The grand jury has heard from Vernon Jordan, the president's confidant, and Betty Currie, the president's secretary. Both had extensive dealings with Ms. Lewinsky and the president, some of them concerning Ms. Lewinsky's role in the Jones case, and both have been described as giving extensive, detailed testimony about Mr. Clinton's role in these matters. In his deposition for the Paula Jones case, Mr. Clinton portrayed himself as only vaguely aware of efforts to help the former White House intern. In the wake of Monday's ruling, Mr. Clinton also may have to worry about what Mr. Lindsey says, although his loyalty to the president has seemed unshakable.

"A government attorney may not invoke the attorney-client privilege in response to grand-jury questions seeking information relating to the possible commission of a federal crime," the three judges ruled. It was Mr. Lindsey who first informed the president that Ms. Jones's lawyers had subpoenaed Ms. Lewinsky to ask about an alleged affair. It isn't clear whether Mr. Lindsey will appeal his case to the full Appeals Court or possibly to the Supreme Court. One possibility: The independent counsel will seek to force Mr. Lindsey's testimony before any appeal can be heard.

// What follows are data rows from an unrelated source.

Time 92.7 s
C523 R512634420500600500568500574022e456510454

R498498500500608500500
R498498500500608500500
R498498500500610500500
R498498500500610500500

For Mr. Clinton, problems could lie in how his testimony stacks up against both his own previous sworn statement and detailed accounts given by others. Specifically, he has to worry about such matters as his assertion that he didn't cause a meeting to be set up between Mr. Jordan and Ms. Lewinsky. "What my memory of this is, if you're asking me did I set the meeting up, I do not believe that I did," he testified in the Jones case. "I think that [Ms. Lewinsky] and Betty were close, and I think Betty did it." Conceivably, that is open to contradiction by Mr. Jordan, Ms. Currie and Ms. Lewinsky.

While it won't be unassailable, testimony by Ms. Lewinsky on matters not directly related to sex is another potential problem area. With Ms. Lewinsky's meeting with Mr. Starr Monday, it seemed likely she would be appearing before the grand jury eventually and could talk about whether Mr. Clinton ever encouraged her to lie.

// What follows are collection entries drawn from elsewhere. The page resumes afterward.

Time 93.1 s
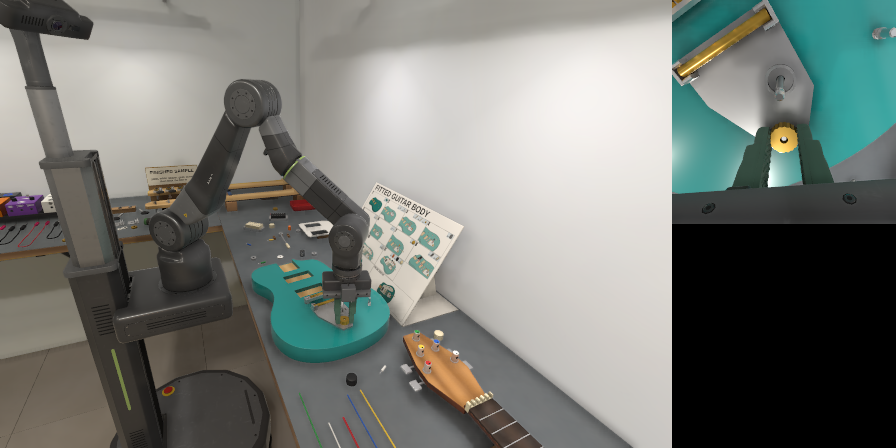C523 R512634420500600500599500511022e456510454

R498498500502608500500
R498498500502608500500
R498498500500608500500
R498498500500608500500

Beyond the particular contours of the Lewinsky investigation are other basic downsides to an appearance. Defense lawyers almost always advise their clients against testifying if their clients are targeted by a prosecutor, says Jack King of the National Association of Criminal Defense Lawyers, because "in all likelihood his statements will be used against him by the government." While Mr. Clinton hasn't been informed by Mr. Starr that he is a target, "for all intents and purposes he is the target of this investigation whether he got a target letter or not."

Ordinarily, citizens can invoke the Fifth Amendment to avoid questioning by a prosecutor. Most people think Mr. Clinton can't do that for political reasons, but the president could refuse to testify on loftier grounds. Some in the White House and elsewhere believe the only body empowered under the Constitution to question the president's conduct is the House of Representatives. Many scholars believe presidents can't be indicted and thus, by extension, shouldn't be forced to testify potentially against themselves.

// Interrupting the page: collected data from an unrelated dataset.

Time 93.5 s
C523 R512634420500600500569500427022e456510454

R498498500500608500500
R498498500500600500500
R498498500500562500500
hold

"I think there's a strong constitutional case to be made that a subpoena can't be enforced against the president, but it is an open question in constitutional law," said Paul Rothstein of Georgetown University Law Center.

Whether the president testifies may come down to considerations of law and defense strategy rather than the finer points of the negotiations between Mr. Kendall and prosecutors. The two sides aren't far from an agreement. Mr. Kendall wants to sit in on Mr. Clinton's testimony, have it take place at the White House, know in advance what it will concern and have limits on its scope. While these would be extraordinary demands in a regular criminal case, Mr. Starr has agreed to most of them on previous occasions.

The only truly large concession Mr. Starr would be making, lawyers familiar with the case say, would be to agree to limits on scope. He might do so to force an agreement with Mr. Kendall and bring Mr. Clinton to the witness stand whether he wants to be there or not.